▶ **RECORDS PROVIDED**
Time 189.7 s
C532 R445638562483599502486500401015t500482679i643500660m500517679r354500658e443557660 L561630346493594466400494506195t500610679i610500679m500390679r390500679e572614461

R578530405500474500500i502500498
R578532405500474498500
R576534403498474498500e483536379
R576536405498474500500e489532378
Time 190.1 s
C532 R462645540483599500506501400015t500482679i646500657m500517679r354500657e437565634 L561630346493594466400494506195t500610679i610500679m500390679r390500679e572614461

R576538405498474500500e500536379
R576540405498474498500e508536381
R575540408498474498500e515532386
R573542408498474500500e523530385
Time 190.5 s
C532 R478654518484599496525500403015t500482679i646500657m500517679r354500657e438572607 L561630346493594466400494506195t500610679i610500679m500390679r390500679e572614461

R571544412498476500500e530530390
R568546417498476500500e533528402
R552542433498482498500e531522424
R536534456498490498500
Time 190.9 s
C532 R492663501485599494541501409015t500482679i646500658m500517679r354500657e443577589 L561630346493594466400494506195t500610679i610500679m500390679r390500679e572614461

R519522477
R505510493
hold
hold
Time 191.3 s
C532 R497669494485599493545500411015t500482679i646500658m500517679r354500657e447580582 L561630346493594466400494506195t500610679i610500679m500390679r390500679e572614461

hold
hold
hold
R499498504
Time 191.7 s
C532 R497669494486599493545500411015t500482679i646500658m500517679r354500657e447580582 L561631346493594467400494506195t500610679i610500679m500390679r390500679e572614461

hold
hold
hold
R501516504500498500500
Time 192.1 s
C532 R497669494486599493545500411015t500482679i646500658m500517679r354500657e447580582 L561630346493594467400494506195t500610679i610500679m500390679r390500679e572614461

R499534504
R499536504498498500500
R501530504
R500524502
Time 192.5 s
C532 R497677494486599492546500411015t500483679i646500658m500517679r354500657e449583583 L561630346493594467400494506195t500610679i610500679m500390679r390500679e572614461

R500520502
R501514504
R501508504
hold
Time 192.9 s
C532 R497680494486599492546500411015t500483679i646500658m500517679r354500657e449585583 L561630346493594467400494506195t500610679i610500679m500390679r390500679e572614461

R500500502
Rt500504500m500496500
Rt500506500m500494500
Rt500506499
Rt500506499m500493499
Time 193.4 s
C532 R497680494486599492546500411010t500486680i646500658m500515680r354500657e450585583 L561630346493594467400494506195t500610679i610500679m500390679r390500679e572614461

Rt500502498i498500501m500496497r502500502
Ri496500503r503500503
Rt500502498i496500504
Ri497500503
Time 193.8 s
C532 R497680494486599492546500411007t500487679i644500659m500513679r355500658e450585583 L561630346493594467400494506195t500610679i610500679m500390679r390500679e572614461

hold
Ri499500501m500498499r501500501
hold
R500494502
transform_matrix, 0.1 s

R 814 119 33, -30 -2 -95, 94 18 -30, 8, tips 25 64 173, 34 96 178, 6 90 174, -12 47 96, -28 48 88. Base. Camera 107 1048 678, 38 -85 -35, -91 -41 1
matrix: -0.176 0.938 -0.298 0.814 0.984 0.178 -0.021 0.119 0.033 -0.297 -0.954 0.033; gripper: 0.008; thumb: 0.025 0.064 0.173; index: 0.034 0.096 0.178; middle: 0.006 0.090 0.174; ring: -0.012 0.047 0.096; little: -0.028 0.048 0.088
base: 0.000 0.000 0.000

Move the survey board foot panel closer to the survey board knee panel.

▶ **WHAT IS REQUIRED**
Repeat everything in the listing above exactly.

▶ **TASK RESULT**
Time 189.7 s
C532 R445638562483599502486500401015t500482679i643500660m500517679r354500658e443557660 L561630346493594466400494506195t500610679i610500679m500390679r390500679e572614461

R578530405500474500500i502500498
R578532405500474498500
R576534403498474498500e483536379
R576536405498474500500e489532378
Time 190.1 s
C532 R462645540483599500506501400015t500482679i646500657m500517679r354500657e437565634 L561630346493594466400494506195t500610679i610500679m500390679r390500679e572614461

R576538405498474500500e500536379
R576540405498474498500e508536381
R575540408498474498500e515532386
R573542408498474500500e523530385
Time 190.5 s
C532 R478654518484599496525500403015t500482679i646500657m500517679r354500657e438572607 L561630346493594466400494506195t500610679i610500679m500390679r390500679e572614461

R571544412498476500500e530530390
R568546417498476500500e533528402
R552542433498482498500e531522424
R536534456498490498500
Time 190.9 s
C532 R492663501485599494541501409015t500482679i646500658m500517679r354500657e443577589 L561630346493594466400494506195t500610679i610500679m500390679r390500679e572614461

R519522477
R505510493
hold
hold
Time 191.3 s
C532 R497669494485599493545500411015t500482679i646500658m500517679r354500657e447580582 L561630346493594466400494506195t500610679i610500679m500390679r390500679e572614461

hold
hold
hold
R499498504
Time 191.7 s
C532 R497669494486599493545500411015t500482679i646500658m500517679r354500657e447580582 L561631346493594467400494506195t500610679i610500679m500390679r390500679e572614461

hold
hold
hold
R501516504500498500500
Time 192.1 s
C532 R497669494486599493545500411015t500482679i646500658m500517679r354500657e447580582 L561630346493594467400494506195t500610679i610500679m500390679r390500679e572614461

R499534504
R499536504498498500500
R501530504
R500524502
Time 192.5 s
C532 R497677494486599492546500411015t500483679i646500658m500517679r354500657e449583583 L561630346493594467400494506195t500610679i610500679m500390679r390500679e572614461

R500520502
R501514504
R501508504
hold
Time 192.9 s
C532 R497680494486599492546500411015t500483679i646500658m500517679r354500657e449585583 L561630346493594467400494506195t500610679i610500679m500390679r390500679e572614461

R500500502
Rt500504500m500496500
Rt500506500m500494500
Rt500506499
Rt500506499m500493499
Time 193.4 s
C532 R497680494486599492546500411010t500486680i646500658m500515680r354500657e450585583 L561630346493594467400494506195t500610679i610500679m500390679r390500679e572614461

Rt500502498i498500501m500496497r502500502
Ri496500503r503500503
Rt500502498i496500504
Ri497500503
Time 193.8 s
C532 R497680494486599492546500411007t500487679i644500659m500513679r355500658e450585583 L561630346493594467400494506195t500610679i610500679m500390679r390500679e572614461

hold
Ri499500501m500498499r501500501
hold
R500494502
transform_matrix, 0.1 s

R 814 119 33, -30 -2 -95, 94 18 -30, 8, tips 25 64 173, 34 96 178, 6 90 174, -12 47 96, -28 48 88. Base. Camera 107 1048 678, 38 -85 -35, -91 -41 1
matrix: -0.176 0.938 -0.298 0.814 0.984 0.178 -0.021 0.119 0.033 -0.297 -0.954 0.033; gripper: 0.008; thumb: 0.025 0.064 0.173; index: 0.034 0.096 0.178; middle: 0.006 0.090 0.174; ring: -0.012 0.047 0.096; little: -0.028 0.048 0.088
base: 0.000 0.000 0.000

Move the survey board foot panel closer to the survey board knee panel.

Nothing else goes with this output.